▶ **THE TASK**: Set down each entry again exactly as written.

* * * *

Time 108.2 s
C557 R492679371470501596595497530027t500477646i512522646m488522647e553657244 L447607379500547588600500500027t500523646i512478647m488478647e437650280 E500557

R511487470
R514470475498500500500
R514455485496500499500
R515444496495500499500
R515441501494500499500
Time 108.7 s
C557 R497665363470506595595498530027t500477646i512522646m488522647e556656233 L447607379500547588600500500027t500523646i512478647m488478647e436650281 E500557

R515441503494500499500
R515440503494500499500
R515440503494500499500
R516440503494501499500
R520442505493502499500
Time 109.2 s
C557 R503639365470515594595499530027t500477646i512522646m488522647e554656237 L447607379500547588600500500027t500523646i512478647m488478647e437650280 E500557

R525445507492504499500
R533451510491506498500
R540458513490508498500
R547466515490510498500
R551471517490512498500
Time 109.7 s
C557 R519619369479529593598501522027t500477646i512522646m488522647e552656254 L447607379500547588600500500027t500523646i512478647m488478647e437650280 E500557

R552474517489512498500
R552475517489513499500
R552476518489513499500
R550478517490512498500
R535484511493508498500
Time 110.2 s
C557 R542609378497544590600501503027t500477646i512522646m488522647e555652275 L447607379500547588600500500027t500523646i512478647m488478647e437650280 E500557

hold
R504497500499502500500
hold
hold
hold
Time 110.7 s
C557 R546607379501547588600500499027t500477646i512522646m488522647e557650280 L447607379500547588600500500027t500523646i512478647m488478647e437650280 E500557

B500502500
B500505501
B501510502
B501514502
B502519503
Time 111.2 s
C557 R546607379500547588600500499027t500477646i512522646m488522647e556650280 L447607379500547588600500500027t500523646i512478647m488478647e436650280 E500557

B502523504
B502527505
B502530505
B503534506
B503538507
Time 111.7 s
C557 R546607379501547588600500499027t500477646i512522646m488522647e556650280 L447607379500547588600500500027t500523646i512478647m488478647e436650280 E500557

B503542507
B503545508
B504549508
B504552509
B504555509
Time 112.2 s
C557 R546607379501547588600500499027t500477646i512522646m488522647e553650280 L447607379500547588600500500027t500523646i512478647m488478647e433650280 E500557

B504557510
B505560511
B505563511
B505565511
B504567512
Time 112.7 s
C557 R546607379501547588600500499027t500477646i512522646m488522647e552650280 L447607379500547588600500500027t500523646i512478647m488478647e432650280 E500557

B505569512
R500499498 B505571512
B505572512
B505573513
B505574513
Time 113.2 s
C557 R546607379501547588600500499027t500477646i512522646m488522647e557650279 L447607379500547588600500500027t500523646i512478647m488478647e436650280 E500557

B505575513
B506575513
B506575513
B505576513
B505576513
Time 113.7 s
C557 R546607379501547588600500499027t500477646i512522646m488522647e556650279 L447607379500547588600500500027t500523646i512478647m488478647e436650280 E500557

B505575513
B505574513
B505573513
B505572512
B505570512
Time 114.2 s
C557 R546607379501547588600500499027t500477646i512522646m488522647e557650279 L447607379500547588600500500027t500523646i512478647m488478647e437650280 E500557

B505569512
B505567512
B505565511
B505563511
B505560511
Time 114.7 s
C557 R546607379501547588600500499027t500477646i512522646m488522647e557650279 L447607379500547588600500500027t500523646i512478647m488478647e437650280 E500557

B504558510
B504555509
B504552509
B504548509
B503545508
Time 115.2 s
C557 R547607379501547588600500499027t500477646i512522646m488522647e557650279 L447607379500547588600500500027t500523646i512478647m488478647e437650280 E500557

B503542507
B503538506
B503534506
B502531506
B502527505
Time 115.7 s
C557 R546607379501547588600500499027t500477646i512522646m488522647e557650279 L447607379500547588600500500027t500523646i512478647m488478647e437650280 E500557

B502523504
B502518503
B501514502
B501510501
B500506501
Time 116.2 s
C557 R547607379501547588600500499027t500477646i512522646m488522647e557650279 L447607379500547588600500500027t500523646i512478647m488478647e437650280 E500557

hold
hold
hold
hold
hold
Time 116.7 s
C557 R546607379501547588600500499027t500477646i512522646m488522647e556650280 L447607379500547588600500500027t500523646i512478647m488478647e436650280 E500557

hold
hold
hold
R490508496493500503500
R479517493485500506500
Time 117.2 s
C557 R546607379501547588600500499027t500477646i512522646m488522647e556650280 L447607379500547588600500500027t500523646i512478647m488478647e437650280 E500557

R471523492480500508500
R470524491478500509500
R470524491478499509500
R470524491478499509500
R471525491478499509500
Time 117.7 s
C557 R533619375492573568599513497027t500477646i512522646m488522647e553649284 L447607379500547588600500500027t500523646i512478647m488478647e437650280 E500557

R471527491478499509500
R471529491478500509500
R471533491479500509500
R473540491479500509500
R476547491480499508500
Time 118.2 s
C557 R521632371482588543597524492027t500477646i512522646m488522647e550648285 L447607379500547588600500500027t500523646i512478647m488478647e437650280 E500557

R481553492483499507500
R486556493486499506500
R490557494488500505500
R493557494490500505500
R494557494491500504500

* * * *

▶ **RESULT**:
Time 108.2 s
C557 R492679371470501596595497530027t500477646i512522646m488522647e553657244 L447607379500547588600500500027t500523646i512478647m488478647e437650280 E500557

R511487470
R514470475498500500500
R514455485496500499500
R515444496495500499500
R515441501494500499500
Time 108.7 s
C557 R497665363470506595595498530027t500477646i512522646m488522647e556656233 L447607379500547588600500500027t500523646i512478647m488478647e436650281 E500557

R515441503494500499500
R515440503494500499500
R515440503494500499500
R516440503494501499500
R520442505493502499500
Time 109.2 s
C557 R503639365470515594595499530027t500477646i512522646m488522647e554656237 L447607379500547588600500500027t500523646i512478647m488478647e437650280 E500557

R525445507492504499500
R533451510491506498500
R540458513490508498500
R547466515490510498500
R551471517490512498500
Time 109.7 s
C557 R519619369479529593598501522027t500477646i512522646m488522647e552656254 L447607379500547588600500500027t500523646i512478647m488478647e437650280 E500557

R552474517489512498500
R552475517489513499500
R552476518489513499500
R550478517490512498500
R535484511493508498500
Time 110.2 s
C557 R542609378497544590600501503027t500477646i512522646m488522647e555652275 L447607379500547588600500500027t500523646i512478647m488478647e437650280 E500557

hold
R504497500499502500500
hold
hold
hold
Time 110.7 s
C557 R546607379501547588600500499027t500477646i512522646m488522647e557650280 L447607379500547588600500500027t500523646i512478647m488478647e437650280 E500557

B500502500
B500505501
B501510502
B501514502
B502519503
Time 111.2 s
C557 R546607379500547588600500499027t500477646i512522646m488522647e556650280 L447607379500547588600500500027t500523646i512478647m488478647e436650280 E500557

B502523504
B502527505
B502530505
B503534506
B503538507
Time 111.7 s
C557 R546607379501547588600500499027t500477646i512522646m488522647e556650280 L447607379500547588600500500027t500523646i512478647m488478647e436650280 E500557

B503542507
B503545508
B504549508
B504552509
B504555509
Time 112.2 s
C557 R546607379501547588600500499027t500477646i512522646m488522647e553650280 L447607379500547588600500500027t500523646i512478647m488478647e433650280 E500557

B504557510
B505560511
B505563511
B505565511
B504567512
Time 112.7 s
C557 R546607379501547588600500499027t500477646i512522646m488522647e552650280 L447607379500547588600500500027t500523646i512478647m488478647e432650280 E500557

B505569512
R500499498 B505571512
B505572512
B505573513
B505574513
Time 113.2 s
C557 R546607379501547588600500499027t500477646i512522646m488522647e557650279 L447607379500547588600500500027t500523646i512478647m488478647e436650280 E500557

B505575513
B506575513
B506575513
B505576513
B505576513
Time 113.7 s
C557 R546607379501547588600500499027t500477646i512522646m488522647e556650279 L447607379500547588600500500027t500523646i512478647m488478647e436650280 E500557

B505575513
B505574513
B505573513
B505572512
B505570512
Time 114.2 s
C557 R546607379501547588600500499027t500477646i512522646m488522647e557650279 L447607379500547588600500500027t500523646i512478647m488478647e437650280 E500557

B505569512
B505567512
B505565511
B505563511
B505560511
Time 114.7 s
C557 R546607379501547588600500499027t500477646i512522646m488522647e557650279 L447607379500547588600500500027t500523646i512478647m488478647e437650280 E500557

B504558510
B504555509
B504552509
B504548509
B503545508
Time 115.2 s
C557 R547607379501547588600500499027t500477646i512522646m488522647e557650279 L447607379500547588600500500027t500523646i512478647m488478647e437650280 E500557

B503542507
B503538506
B503534506
B502531506
B502527505
Time 115.7 s
C557 R546607379501547588600500499027t500477646i512522646m488522647e557650279 L447607379500547588600500500027t500523646i512478647m488478647e437650280 E500557

B502523504
B502518503
B501514502
B501510501
B500506501
Time 116.2 s
C557 R547607379501547588600500499027t500477646i512522646m488522647e557650279 L447607379500547588600500500027t500523646i512478647m488478647e437650280 E500557

hold
hold
hold
hold
hold
Time 116.7 s
C557 R546607379501547588600500499027t500477646i512522646m488522647e556650280 L447607379500547588600500500027t500523646i512478647m488478647e436650280 E500557

hold
hold
hold
R490508496493500503500
R479517493485500506500
Time 117.2 s
C557 R546607379501547588600500499027t500477646i512522646m488522647e556650280 L447607379500547588600500500027t500523646i512478647m488478647e437650280 E500557

R471523492480500508500
R470524491478500509500
R470524491478499509500
R470524491478499509500
R471525491478499509500
Time 117.7 s
C557 R533619375492573568599513497027t500477646i512522646m488522647e553649284 L447607379500547588600500500027t500523646i512478647m488478647e437650280 E500557

R471527491478499509500
R471529491478500509500
R471533491479500509500
R473540491479500509500
R476547491480499508500
Time 118.2 s
C557 R521632371482588543597524492027t500477646i512522646m488522647e550648285 L447607379500547588600500500027t500523646i512478647m488478647e437650280 E500557

R481553492483499507500
R486556493486499506500
R490557494488500505500
R493557494490500505500
R494557494491500504500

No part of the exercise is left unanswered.